If the cancelling airline cannot get you there on its own planes, and a seat is available on another carrier’s flight, it must pay for your trip on its rival airline. This is entirely separate from cash compensation, which is intended to make up for inconvenience rather than pay for alternative transport.

Looking at Thursday’s grounded 7.35am British Airways flight from Heathrow to Milan Malpensa, for example, BA can put you on the 11.30am flight on the same route. It will also have to pay £220 in compensation under air passengers’ rights rules.

If the cancellation happens while you are at the airport, you are also due “a reasonable amount of food and drink” depending on the length of the delay.

For easyJet’s cancelled Thursday morning flight from Gatwick to Kefalonia, the airline will need to spend hundreds of pounds getting you there. It has no other services on the route, and indeed it has cancelled the only link from the UK to the beautiful Aegean island that whole day.

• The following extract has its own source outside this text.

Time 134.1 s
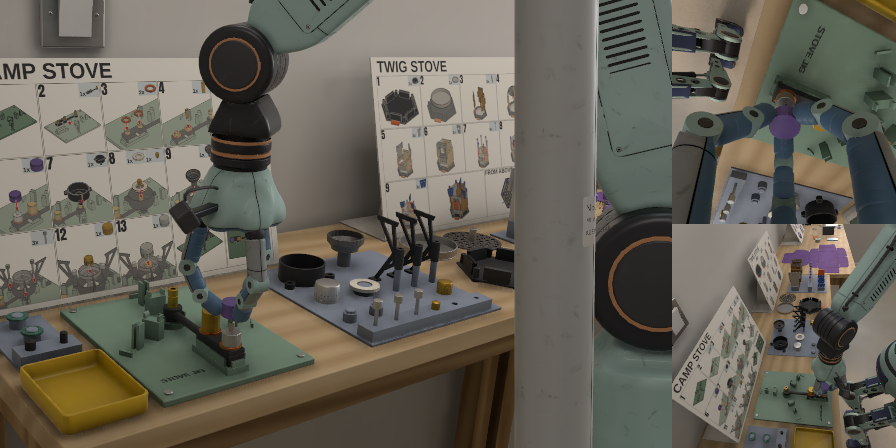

The alternative is a flight to Athens, an overnight stay at an airport hotel, meals and an onward domestic flight. Plus, of course, the compensation. This is ferociously expensive for the airline – but also extremely inconvenient for passengers.

UK airports have seen passenger numbers in the past two years dip to 5 per cent of pre-pandemic levels – with some falling to zero. With hindsight and limitless cash, aviation would have kept the tens of thousands of experienced (and security-cleared) staff who left the industry during the coronavirus pandemic.

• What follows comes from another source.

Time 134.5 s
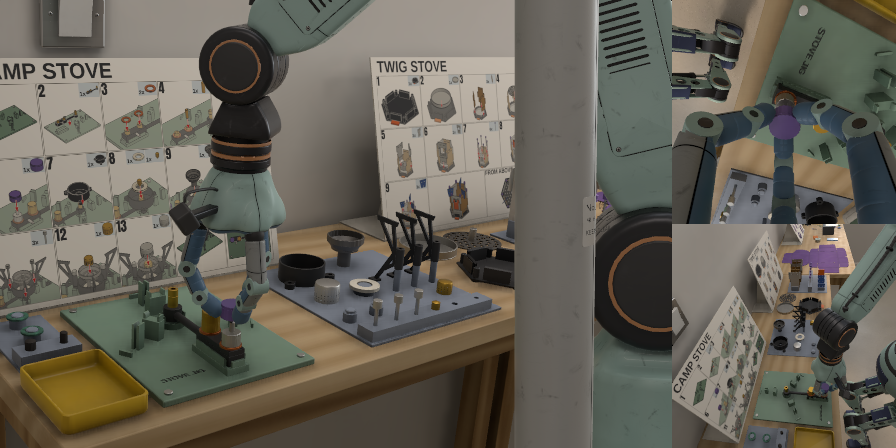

One strategy is to turn up ridiculously early – for example, at 3am for a 7am flight (though if you are checking baggage, you will need to ensure your airline’s check-in desk will be open).

At leading holiday airport Gatwick, North Terminal security opens at 2am and South Terminal at 3.30am. Checkpoints at Heathrow generally open at 4am.

But for the first wave of flights, numbers build up very quickly – by 5.30am, many UK airports are very busy.